Today I stopped by a local library and felt again that pull a good book has on a day when it's just too cold to spend much time outdoors. As I browsed through the stacks, I got to thinking of the grandchild who, at age 3, is already adept in the use of an iPad. I've watched him poking the screen with his little fingers, sliding them back and forth until he finds what he's looking for. I wonder what sort of gadgets he'll learn to use by the time he's my age.

I heard this grandchild's dad reading to him a few days ago. It made me smile. I hope this little guy, this child of the digital age, will come to treasure those moments as he sits beside his dad on a couch in the den and listens to stories -- stories told with paper and ink in the voice of a father who loves him so much.

Wednesday, February 11, 2015

Before the storm

Another snowstorm is headed our way. I'd tell you how many we've had this winter, but I've lost count. (No doubt the Weather Channel will give this storm a name, too.)

But right now, curled up in a comfortable chair in a room that really could use a good dusting, I'm thanking the weather gods for the blue sky and bright sunlight reflecting off the icicles hanging outside the window. Summer skies may be blue, but this blue, the blue of a winter sky, is deeper -- like some cosmic reward for those who've endured months of cold and snow.

Life is just one storm after another, with occasional breaks of sun and blue sky to remind us how good it feels to be alive. So instead of naming the storms, maybe we should name days like this one -- and let the storms pass, nameless, into the dust of all that came before this beautiful, blue-sky moment.

Monday, February 9, 2015

Back in touch

It's nearly five years since I posted to this blog. I'm more than a little embarrassed about that, especially since I require the students in some of my college-level journalism classes to create and maintain blogs. ("Do as I say, not as I do" ...)

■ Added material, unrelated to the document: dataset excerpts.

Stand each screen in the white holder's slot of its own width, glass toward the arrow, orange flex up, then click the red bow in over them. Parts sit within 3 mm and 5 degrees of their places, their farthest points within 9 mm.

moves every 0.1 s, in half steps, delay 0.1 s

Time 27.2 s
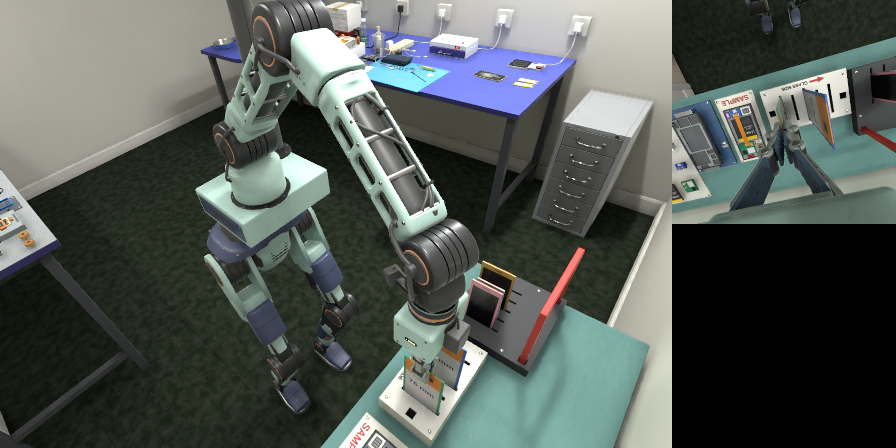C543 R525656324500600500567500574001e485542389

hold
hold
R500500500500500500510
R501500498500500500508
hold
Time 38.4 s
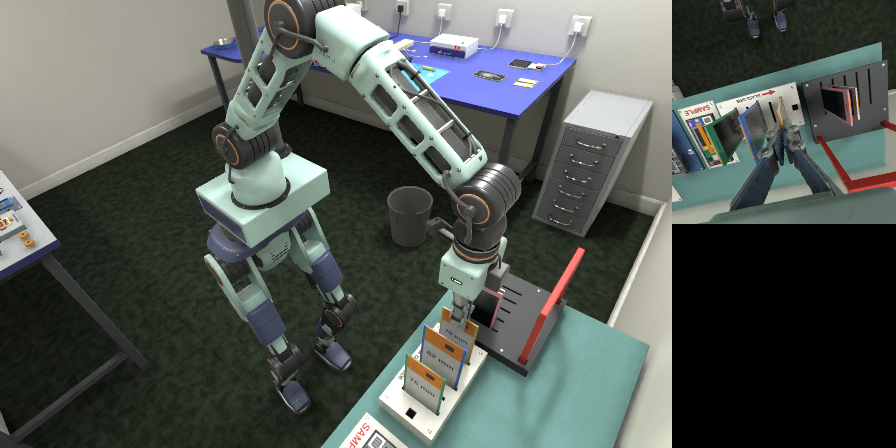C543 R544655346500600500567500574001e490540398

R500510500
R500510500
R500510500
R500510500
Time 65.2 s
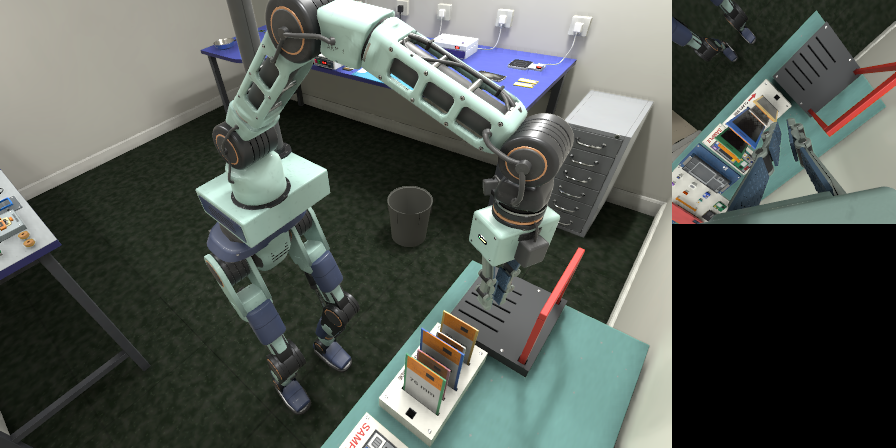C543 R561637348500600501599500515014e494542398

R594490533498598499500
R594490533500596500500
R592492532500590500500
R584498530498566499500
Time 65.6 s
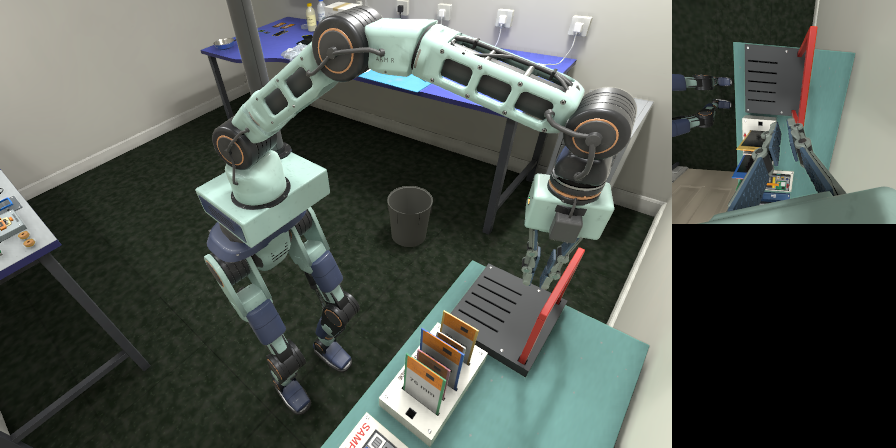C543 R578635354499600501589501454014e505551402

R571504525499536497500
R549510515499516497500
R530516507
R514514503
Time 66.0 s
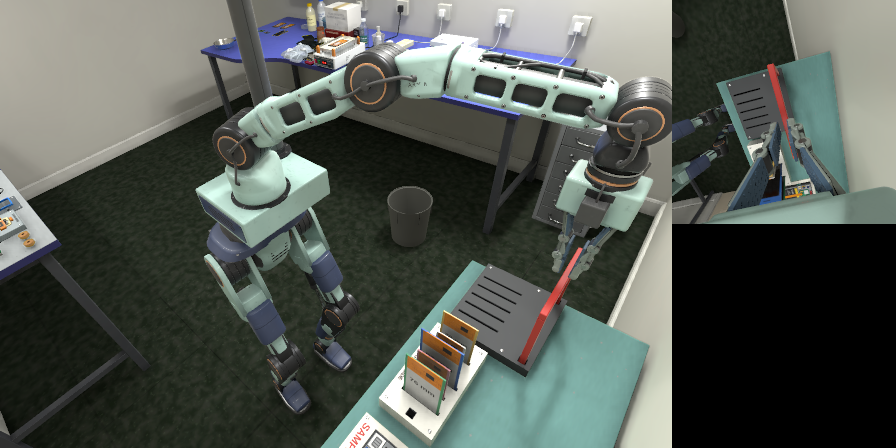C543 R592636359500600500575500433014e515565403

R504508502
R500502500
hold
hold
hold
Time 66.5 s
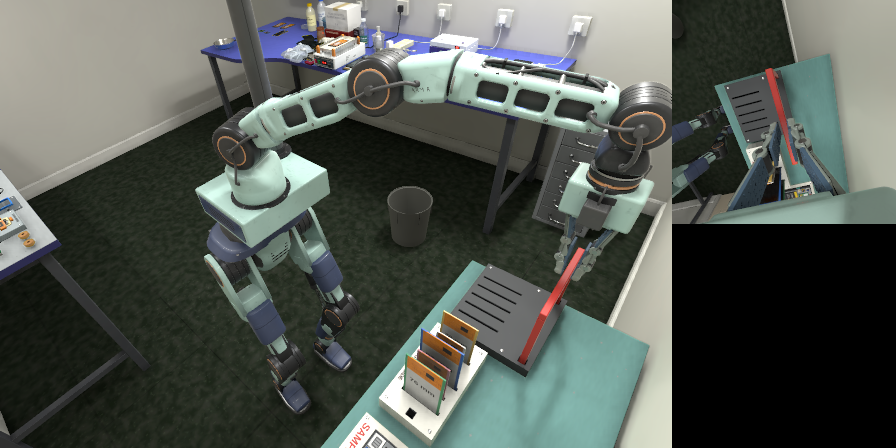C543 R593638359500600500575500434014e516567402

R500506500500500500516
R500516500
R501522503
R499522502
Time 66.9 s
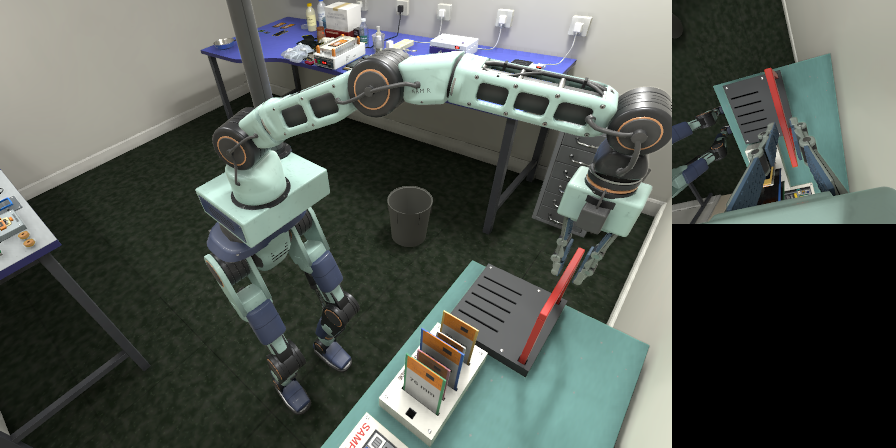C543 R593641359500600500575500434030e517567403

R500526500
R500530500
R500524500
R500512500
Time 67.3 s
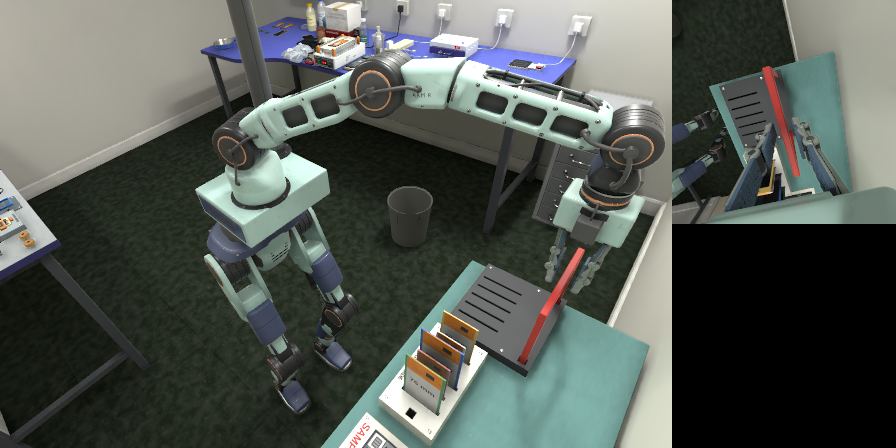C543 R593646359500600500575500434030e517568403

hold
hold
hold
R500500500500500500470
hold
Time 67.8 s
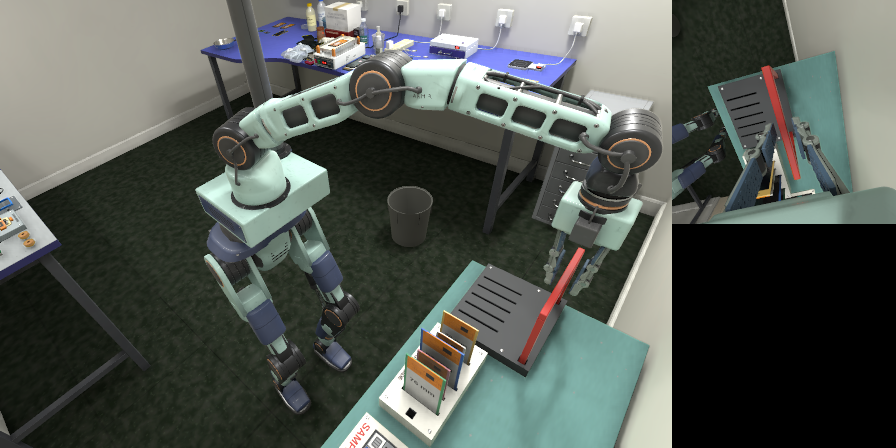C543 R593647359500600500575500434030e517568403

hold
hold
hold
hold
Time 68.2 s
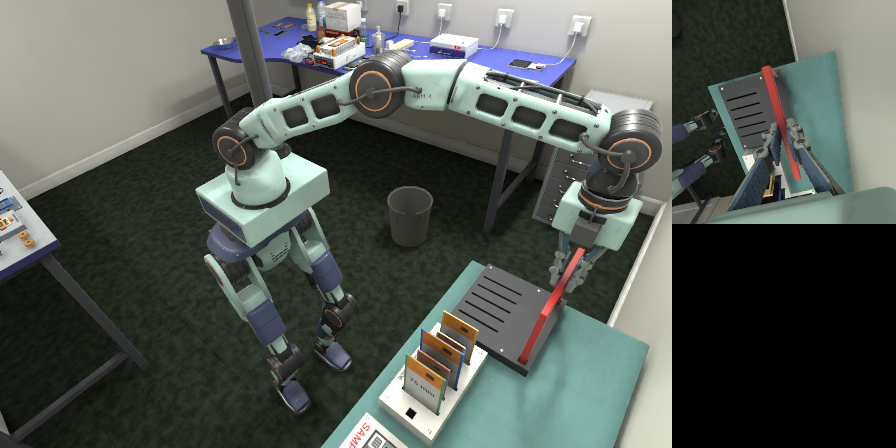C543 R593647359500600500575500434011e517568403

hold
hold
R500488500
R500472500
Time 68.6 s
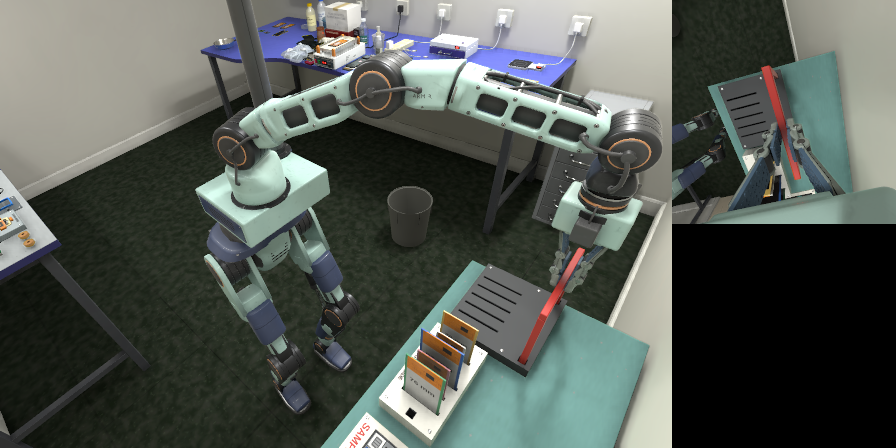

The past five years saw the grandchild we were raising returned to his parent's care. These years also saw the arrival of two more grandchildren. I was present at both of their births. Remarkable.

These years saw the passing of one of my four big brothers, but my mom turned 102 last summer and is in reasonably good health.

I've spent a semester teaching in London since I last posted my thoughts here, and that experience -- in 2014 -- enriched my life in ways I'm still discovering. More about that another time.

What finally moved me to pick up where I left off with this blog is something said by an old friend I hadn't heard from in awhile -- namely, that she missed reading my newspaper column. I'd heard it a few times before, sometimes from people I didn't even know, but this time it really struck a chord. I realized I miss writing that column.

Still, at this stage of my life, I prefer to write on my own schedule. I've had enough of deadlines.

So here we go again ... getting back in touch and hoping life has been kind to you.